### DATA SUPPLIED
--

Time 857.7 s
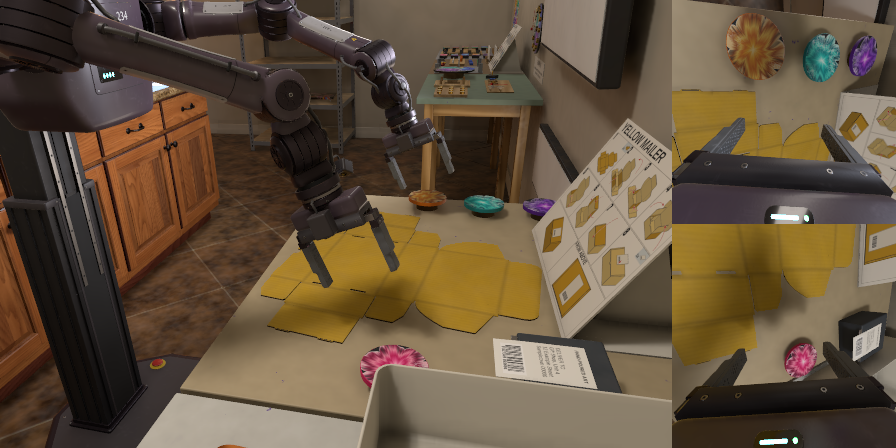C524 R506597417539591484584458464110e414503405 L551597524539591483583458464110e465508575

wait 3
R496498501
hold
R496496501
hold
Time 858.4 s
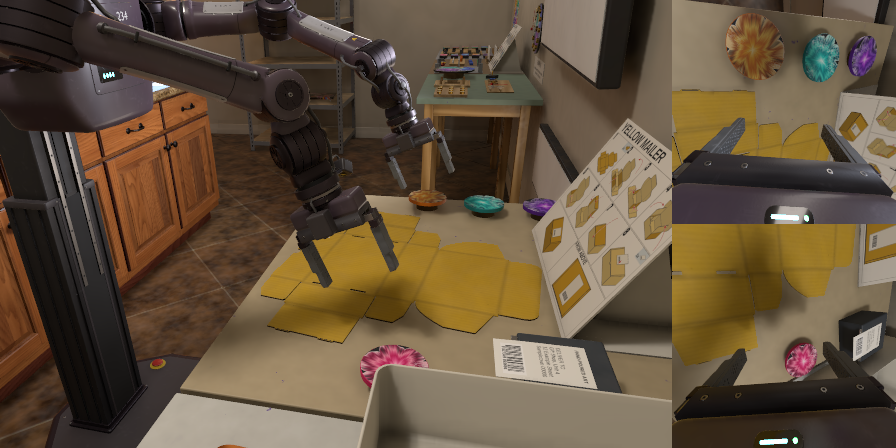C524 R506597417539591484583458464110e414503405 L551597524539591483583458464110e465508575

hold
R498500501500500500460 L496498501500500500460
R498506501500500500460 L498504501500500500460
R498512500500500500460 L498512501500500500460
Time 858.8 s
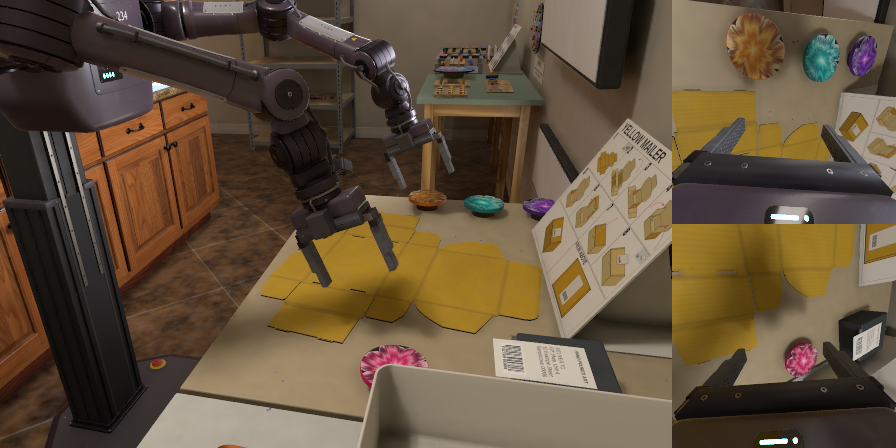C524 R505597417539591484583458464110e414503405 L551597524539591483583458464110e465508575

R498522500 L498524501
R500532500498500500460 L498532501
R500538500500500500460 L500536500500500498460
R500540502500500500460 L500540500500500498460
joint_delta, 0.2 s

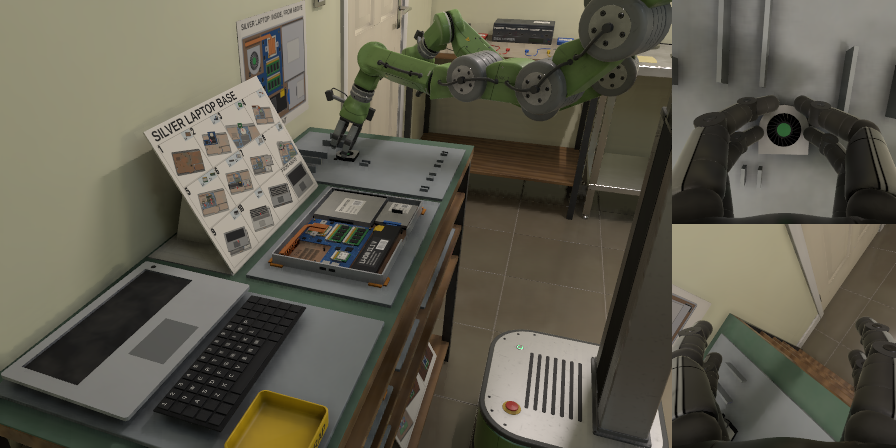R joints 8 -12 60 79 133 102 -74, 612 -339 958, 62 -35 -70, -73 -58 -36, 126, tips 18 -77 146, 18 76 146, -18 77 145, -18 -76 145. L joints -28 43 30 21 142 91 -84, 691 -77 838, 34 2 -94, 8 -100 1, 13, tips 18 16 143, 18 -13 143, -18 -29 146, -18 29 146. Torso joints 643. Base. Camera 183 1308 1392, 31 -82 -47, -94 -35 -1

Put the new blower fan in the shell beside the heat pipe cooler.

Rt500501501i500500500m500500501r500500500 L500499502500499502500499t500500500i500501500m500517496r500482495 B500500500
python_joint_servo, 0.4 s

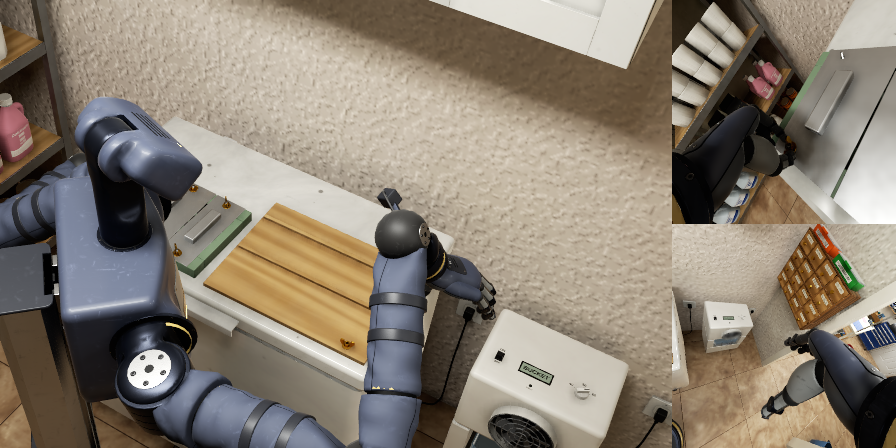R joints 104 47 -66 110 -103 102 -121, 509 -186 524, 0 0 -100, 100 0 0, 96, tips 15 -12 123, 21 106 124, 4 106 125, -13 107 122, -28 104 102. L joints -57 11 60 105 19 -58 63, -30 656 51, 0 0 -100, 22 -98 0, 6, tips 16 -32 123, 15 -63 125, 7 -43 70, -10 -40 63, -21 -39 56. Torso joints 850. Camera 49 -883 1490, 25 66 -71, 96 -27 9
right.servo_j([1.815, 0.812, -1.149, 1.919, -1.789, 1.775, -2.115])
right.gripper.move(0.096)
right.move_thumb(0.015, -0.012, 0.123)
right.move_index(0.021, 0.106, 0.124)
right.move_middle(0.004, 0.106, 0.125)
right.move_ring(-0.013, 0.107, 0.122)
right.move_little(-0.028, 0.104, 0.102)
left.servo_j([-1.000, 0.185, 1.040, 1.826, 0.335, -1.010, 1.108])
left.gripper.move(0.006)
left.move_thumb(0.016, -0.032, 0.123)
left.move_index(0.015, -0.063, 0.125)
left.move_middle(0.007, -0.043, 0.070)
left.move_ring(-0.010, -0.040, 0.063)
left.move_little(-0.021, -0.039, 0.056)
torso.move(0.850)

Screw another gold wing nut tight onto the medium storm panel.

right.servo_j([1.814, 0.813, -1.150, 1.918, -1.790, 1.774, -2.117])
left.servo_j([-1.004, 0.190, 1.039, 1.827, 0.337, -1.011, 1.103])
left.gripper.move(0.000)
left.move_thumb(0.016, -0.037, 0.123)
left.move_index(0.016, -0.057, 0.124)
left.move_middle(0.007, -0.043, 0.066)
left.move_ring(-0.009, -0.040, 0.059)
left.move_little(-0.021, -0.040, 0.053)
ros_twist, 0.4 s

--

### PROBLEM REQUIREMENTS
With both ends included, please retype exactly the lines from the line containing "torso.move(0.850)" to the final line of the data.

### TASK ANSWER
torso.move(0.850)

Screw another gold wing nut tight onto the medium storm panel.

right.servo_j([1.814, 0.813, -1.150, 1.918, -1.790, 1.774, -2.117])
left.servo_j([-1.004, 0.190, 1.039, 1.827, 0.337, -1.011, 1.103])
left.gripper.move(0.000)
left.move_thumb(0.016, -0.037, 0.123)
left.move_index(0.016, -0.057, 0.124)
left.move_middle(0.007, -0.043, 0.066)
left.move_ring(-0.009, -0.040, 0.059)
left.move_little(-0.021, -0.040, 0.053)
ros_twist, 0.4 s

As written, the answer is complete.